Implementing Seperating Axis Theorem

Question

I'm trying to implement the Seperating Axis Theorem by following this article I found on MDN. Unfortunately, I'm not too geometry savvy and I wasn't able to find any good, simple implementation examples around the internet. I've tried to search for the specific concepts that the article mentions, but I'm not sure that I'm on the right track and I've got several doubts about this.

Here's what I did so far:

export class Point {
    
    constructor(x, y) {
        
        this.x = x;
        this.y = y;
    }
    
    rotate(pivot, angle) {
            
        let s = Math.sin(angle);
        let c = Math.cos(angle);
        
        let p = new Point(this.x - pivot.x, this.y - pivot.y);
                
        return new Point((p.x * c - p.y * s) + pivot.x, (p.x * s + p.y * c) + pivot.y);
    }
    
    compare(point) {
        
        // todo
    }
}

import { Point } from "./Point.js";

export class Line {
    
    constructor(p1, p2) {
        
        this.p1 = p1;
        this.p2 = p2;
    }
    
    getSlope() {
        
        return (this.p2.y - this.p1.y) / (this.p2.x - this.p1.x);
    }
    
    getNormal() {
        
        let dx = this.p2.x - this.p1.x;
        let dy = this.p2.y - this.p1.y;
        
        return new Line(new Point(-dy, dx), new Point(dy, -dx));
    }
    
    getYIntercept() {
        
        return this.p1.y - this.getSlope() * this.p1.x;
    }
    
    getPointProjection(point) {
        
        let slope = this.getSlope();
        let yIntercept = this.getYIntercept();
        
        let slope2 = -1 / slope;
        let yIntercept2 = point.y - slope2 * point.x;
        
        let nx = (yIntercept2 - yIntercept) / (slope - slope2);
        
        return new Point(nx, (slope2 * nx) + yIntercept);
    }
}

import { Point } from "./Point.js";
import { Line } from "./Line.js";

export class Polygon {
    
    constructor(...points) {
            
        this.points = points;
    }
    
    overlaps(polygon) {
        
        let side = new Line(this.points[0], this.points[1]);
        
        let axis = side.getNormal();
        
        function findMinAndMaxProjectedPoints(polygon) {
            
            polygon.points.forEach(point => {
            
                let projection = axis.getPointProjection(point);
            
                
            });
        }
        

    }
}

1. Did I implement the various formulas correctly?
2. How should I "keep track of the highest and lowest values" for each polygon? How am I supposed to determine which projected points are the lowest and which are the highest?
3. How do I check for gaps between the highest and lowest projected point of the two polygons?

Answer 1

1. Did I implement the various formulas correctly?

No.

• A normal should be a single direction vector with one x value and one y value, not a line segment joining two points.

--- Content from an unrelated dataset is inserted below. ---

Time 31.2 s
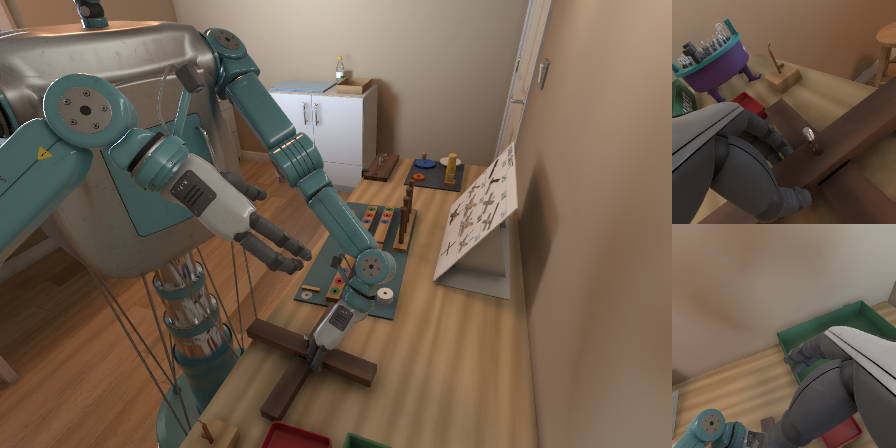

• Point projection where you divide by slope will behave badly for horizontal lines where the slope goes to zero.

• Your overlap test checks only one side of one polygon.

2. How should I "keep track of the highest and lowest values" for each polygon? How am I supposed to determine which projected points are the lowest and which are the highest?

Use a vector dot product. Given a vector along your candidate axis axis = (axis.x, axis.y), the projection of a point along that vector is proportional to:

Dot(point, axis) = point.x * axis.x + point.y * axis.y

Technically this gives us a true distance only when the axis is a "unit vector" with length 1 (ie. Dot(axis, axis) = 1), and will give us an exaggerated/scaled result if the axis has a different length. But to check for overlaps this scale factor doesn't matter, so you can save yourself the work of normalizing the vector and just tolerate it.

The result of a dot product is a scalar (a number, not a vector). So we can find the greatest/least with a min/max function.

let least = inf
let greatest = -inf

polygon.points.forEach(point => {            
    let projection = Dot(point, normal)
    least = min(least,  projection)
    greatest = max(greatest, projection)
});

3. How do I check for gaps between the highest and lowest projected point of the two polygons?

After you've computed your least and greatest values as above for each polygon along the same separation vector, you just compare the numbers. If there's a gap, then it means the least value from one polygon is still greater than the greatest value from the other polygon.

if (polygon1.least > polygon2.greatest or polygon1.greatest < polygon2.least)